Business
Ethiopia Signs Landmark Deal for Africa’s $29 Trillion “Gas-by-Rail” Energy Corridor
Ethiopia has signed a Host Country Collaborative Agreement with Insight Dynamic Resources, advancing what is being billed as one of the most ambitious energy and infrastructure projects in Africa’s modern history.
The Gas-by-Rail Economic Corridor Initiative (GBR-ECI) aims to build a 73,500-kilometer (45,670-mile) transcontinental freight railway – effectively a “virtual pipeline” – connecting 40 Sub-Saharan African countries. The system is designed to transport densified liquefied natural gas (LNG) to more than 1.2 billion people, bypassing the political and engineering barriers that have long hindered traditional pipeline development.
By shifting households away from firewood and charcoal, the initiative could cut woodfuel use and greenhouse-gas emissions by up to 75 percent, a potentially transformative shift for a region where millions still rely on biomass for cooking.
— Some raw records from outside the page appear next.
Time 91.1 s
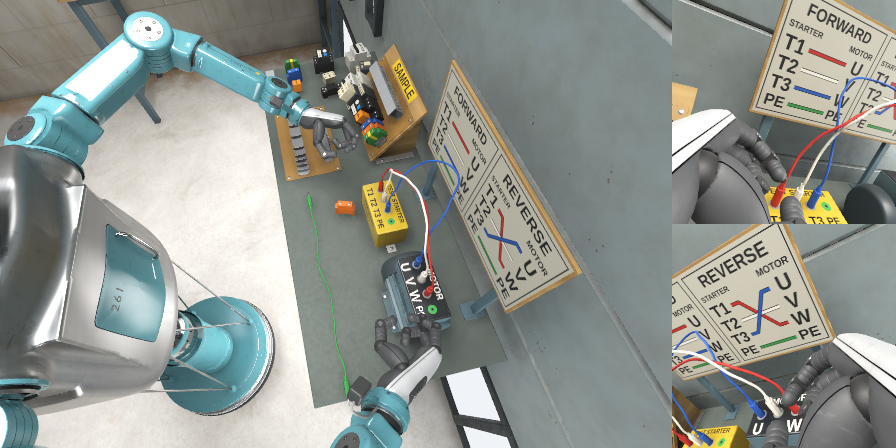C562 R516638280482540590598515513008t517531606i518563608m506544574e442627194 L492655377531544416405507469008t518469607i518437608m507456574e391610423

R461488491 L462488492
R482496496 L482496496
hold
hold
But the project’s ambitions stretch far beyond energy access. Backers envision a $29 trillion industrial transformation positioning Africa as a competitive hub for green manufacturing.
Ethiopia will host the Ethio-Cluster, an advanced industrial zone expected to produce green hydrogen, green iron, and as much as five million tonnes of green steel annually by 2030.
“Africa cannot industrialize on charcoal and firewood,” said Musa Ibrahim Kuchi, the initiative’s chief architect. “We are burning our future to survive today. Gas-by-Rail delivers energy where pipelines cannot reach.”
The agreement also paves the way for a 2026 High-Level Summit in Addis Ababa, where leaders from 40 African countries are expected to ratify the protocols that will formalize the continent-wide energy network.
For Ethiopia, the deal represents both a strategic gamble and a decisive step toward redefining Africa’s energy landscape – an attempt to replace scarcity with scale, and fragmentation with continental integration.